Um mal horrível,
Que não se sabia se alguém tinha inventado
Para punir os seres na Terra,
A pestilência,
Causava o pânico nos animais.
Nem todos morriam,
Mas os que não morriam,
Paralisados, entorpecidos,
Por pavor ou por efeito da moléstia,
Pareciam moribundos...
Em meio a tanta calamidade,
Só os melhores remédios eram
Ansiosamente esperados
Para trazer algum alento.
O Leão convocou a Assembleia Geral e disse:
- Prestantes e amados vassalos,
Todos vós a quem o flagelo da Natureza açoita
Ouvi-me e dai-me o auxílio de vossas luzes!
Este é o melhor momento para ouvirmos
Bons conselhos!
Não é possível que esta Epidemia,
Que vai nos devastando, a cada dia,
Seja incontrolável!
Todo dia morremos aos milhares!
Parece até um castigo
Por algum crime que tenhamos cometido!
Cumpre, pois, pensar em uma forma de aplacar
Este mal que nos aflige!
Para começar, Decreto
a partir de agora a Quarentena,
Que se constitui em isolamento social
E jejum por quatorze dias!
Mas se, este período, não for suficiente,
Ampliaremos por mais quatorze dias
E, assim, sucessivamente...
Entretanto, ocorre-me a ideia de fazermos,
Aqui e agora, uma confissão geral,
Para descobrirmos qual o miserável,
Entre nós, cujo pecado, imperdoável,
Nos trouxe tal castigo!
Imediatamente, sem ressalvas,
O parecer do Rei por todos foi aprovado...
Então o Leão prosseguiu:
- Não quero, nem para mim, perdão injusto!
Se eu for o criminoso, com muita satisfação
Dou a minha própria vida por todos os animais!
Confesso que, às vezes, em hora de fome
Não respeitei, bastante, a vida do Veado,
Da vitela, da Ovelha e nem mesmo a do Pastor.
Se julgais, entre vós, que o que narro
Agora são crimes que dão causa à punição
Que sofremos, dizei-o francamente
E me sacrificarei por todos!
Os Javalis, os Tigres, os Lobos,
Entre tantos outros presentes ali
Na Assembleia, em uníssono aplaudiram o Rei!
E um dos Lobos levantou e bradou:
- Vossa Majestade está zombando de nós?
Onde já se viu, suas ações aqui declinadas
Não demonstram sequer indício
De algum deslize! Que dirá crimes!
Não se caracterizam nem como pecadinhos veniais.
Comeu, às vezes, Veados, Vitelas,
Ovelhas, Pastores, Ora... Ora...
Agindo assim, muita honra lhes fazia!
E dando sequência à confissão geral,
Em nenhuma das ações dos mais ferozes brutos
A Assembleia Geral encontrou algo
Para dizer em contrário!
Não houve narração de nenhum ato cruel
Que todos não justificassem
Extremamente necessário!
Mas, enfim, chega a vez do Burro que diz:
- Senhores, por mais que eu procure
Despertar a minha consciência,
A ver se me lembro de algum crime
Que eu tenha praticado,
Neste momento nenhum me ocorre!
A não ser que, um dia, estando eu com fome
E passando por um Prado, de um Convento,
Vi a erva tenra, orvalhada, apetitosa...
E como ninguém me via e tudo me estimulava
Não resisti à tentação, então apanhei,
Com a boca, um punhado de erva
Que julguei suficiente para saciar
A minha fome...
Malvado!

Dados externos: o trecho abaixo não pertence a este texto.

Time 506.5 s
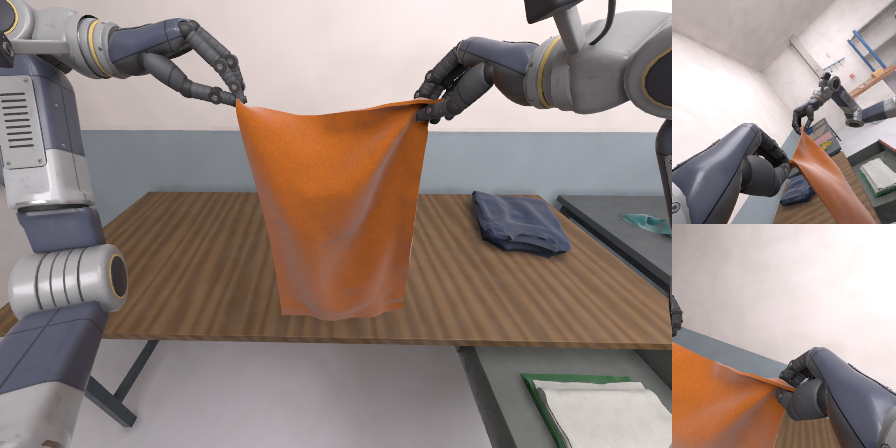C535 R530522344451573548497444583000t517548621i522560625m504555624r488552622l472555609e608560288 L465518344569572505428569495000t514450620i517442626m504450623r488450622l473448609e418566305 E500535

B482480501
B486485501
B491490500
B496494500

Bradaram todos os Tigres,
Os Javalis, os Lobos e outros, ali,
na Assembleia.
Um dos Tigres gritou em alto e bom som:
- Roubar a erva pertencente a um Convento!

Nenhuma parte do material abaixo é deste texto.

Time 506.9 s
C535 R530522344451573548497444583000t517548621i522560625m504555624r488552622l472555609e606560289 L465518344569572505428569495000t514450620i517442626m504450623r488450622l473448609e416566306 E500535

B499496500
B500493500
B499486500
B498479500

Onde já se viu! Isto é um sacrilégio!
Certamente é por causa deste miserável
Que todos estamos sofrendo tal desventura!
Sem hesitar e sem perder tempo,
Imolaram o Burro sem sequer dar, a Ele,
O direito a última palavra!
MORAL DA ESTÓRIA:
* PARA O PODEROSO,
NÃO IMPORTA QUAL SEJA O CRIME
QUE TENHA COMETIDO,
NUNCA FALTA INDULGÊNCIA,
ENQUANTO PARA O POBRE OU PARA O FRACO,
NEM QUE QUEIRA SER PURO
E SEGUIR TODAS AS REGRAS,
SE, EVENTUALMENTE, SE DESCUIDA
OU COMETE ALGUM DESLIZE,
JAMAIS SERÃO ACEITAS AS SUAS DESCULPAS.